バランスのよい食事は病気リスクを下げる。心がけたい「食生活指針」
ちょっとびっくりする言葉を新聞の中からみつけました。
「日本人の場合、肥満より痩せた人に癌が多い」と専門家は指摘
日経新聞(2018.10.10)4面に掲載されている「がん社会を診る」というコラムより。
- 肉サカナ、乳製品も避ける完全菜食主義「ビーガン」が世界規模で増えている
- 日本でも女性中心に極端な菜食主義が増え、またそれに関する市場も拡大中
- 癌と診断された途端、肉食をやめる患者さんも多い
栄養不足の傾向があるという心配について書いてあるコラムでした。
私自身も太る事に大変警戒心を持っているので、菜食には良いイメージを持っています。しかし、このような極端な状況には専門家も警鐘を鳴らしています。
データからの結論によるとベジタリアンに癌が少ないわけでも長寿な訳でもないのだそうです。逆にビタミン不足に至る場合もあり、心臓病、脳卒中などのリスクを増やしてしまう可能性もあるとか。
どうやら痩せすぎにも太りすぎ同様に問題が隠れているようです。
偏った栄養の摂取の危険性。ビタミンでも過剰症を起こすケースがある。
栄養的に考えても、極端な栄養をとり続けることに疑問はあります。
例えば、健康のためにビタミンCを大量に摂取するという方法をあちこちで見かけます。そもそも極端なビタミン摂取を行ったところで、ビタミンCなど水溶性ビタミンであれば尿として排泄されます。
頑張ってたくさん取っても出て行ってしまうのです!
そればかりか脂溶性ビタミンの場合、体内に吸収されやすくまた、尿で排泄されることもないので過剰症を起こす恐れがあります。
ビタミンも、ほかの栄養素もお互い助け合いながら身体に作用します。なにかひとつを極端に摂取しても、使われることがないのです。
確かに沢山食べると効きそうとは思うのですが、すべての栄養素を「ほどよく」摂取することが肝心なのではないでしょうか。
国立がんセンターの大規模調査で報告された病気リスクを下げる食生活
ネットに過酷とも思えるような食事療法などが紹介されているのを見ると大変悲しくなります。病気の治療だけでも大変なのに「たのしみ」でもあるはずの食事にまで「がんばる」必要が本当にあるのでしょうか。

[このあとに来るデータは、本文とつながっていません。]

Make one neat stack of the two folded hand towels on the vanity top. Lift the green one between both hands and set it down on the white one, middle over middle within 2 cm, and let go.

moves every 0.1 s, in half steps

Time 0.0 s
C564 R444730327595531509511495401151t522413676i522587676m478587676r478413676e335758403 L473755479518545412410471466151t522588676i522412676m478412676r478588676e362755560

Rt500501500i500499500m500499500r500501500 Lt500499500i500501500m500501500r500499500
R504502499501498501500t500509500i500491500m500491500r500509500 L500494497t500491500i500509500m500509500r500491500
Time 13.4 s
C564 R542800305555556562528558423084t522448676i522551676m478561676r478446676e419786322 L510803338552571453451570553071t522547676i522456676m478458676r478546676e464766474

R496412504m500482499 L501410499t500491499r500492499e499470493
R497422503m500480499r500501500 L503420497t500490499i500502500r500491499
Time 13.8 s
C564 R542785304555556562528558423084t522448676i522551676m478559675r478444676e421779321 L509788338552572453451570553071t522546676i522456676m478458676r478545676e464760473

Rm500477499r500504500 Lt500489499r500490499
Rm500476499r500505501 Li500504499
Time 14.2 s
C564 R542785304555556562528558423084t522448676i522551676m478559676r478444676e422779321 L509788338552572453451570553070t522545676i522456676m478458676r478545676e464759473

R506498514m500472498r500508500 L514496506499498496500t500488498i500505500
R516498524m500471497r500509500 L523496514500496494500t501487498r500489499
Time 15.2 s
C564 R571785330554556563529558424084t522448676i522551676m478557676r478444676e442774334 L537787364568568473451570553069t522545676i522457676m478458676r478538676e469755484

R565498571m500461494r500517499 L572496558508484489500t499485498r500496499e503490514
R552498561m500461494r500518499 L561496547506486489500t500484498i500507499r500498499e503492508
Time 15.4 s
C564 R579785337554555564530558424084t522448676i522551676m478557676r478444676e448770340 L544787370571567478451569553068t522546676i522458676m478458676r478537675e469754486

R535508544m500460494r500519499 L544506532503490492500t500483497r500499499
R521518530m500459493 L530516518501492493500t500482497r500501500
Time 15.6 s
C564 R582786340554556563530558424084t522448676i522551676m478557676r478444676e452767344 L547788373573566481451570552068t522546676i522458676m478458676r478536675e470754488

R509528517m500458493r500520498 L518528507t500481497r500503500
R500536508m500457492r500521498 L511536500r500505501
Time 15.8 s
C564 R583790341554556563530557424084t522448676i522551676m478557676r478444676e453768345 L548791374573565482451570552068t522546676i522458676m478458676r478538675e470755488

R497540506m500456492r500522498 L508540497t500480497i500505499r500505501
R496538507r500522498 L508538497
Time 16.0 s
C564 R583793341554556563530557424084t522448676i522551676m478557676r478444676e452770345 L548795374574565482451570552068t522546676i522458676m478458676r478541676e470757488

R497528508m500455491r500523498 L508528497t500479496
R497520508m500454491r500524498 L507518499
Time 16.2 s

癌患者の家族の視点ですが、これ以上、自身の身体に鞭を打つようなマネはしてほしくないと感じます。
政府で公表している「食生活指針」でも乳製品を含めた様々な食物を取ることが勧められています。また、国立がんセンターで男女8万人を15年追跡調査した結果でも、この食生活指針に従った人ほど癌、心臓、血管などの病気リスクが低いという結果がでているそうです。
療養のためにも、予防のためにも、なにか「特別」なことをする前に、当たり前のことを見直してみる必要もあるのかもしれません。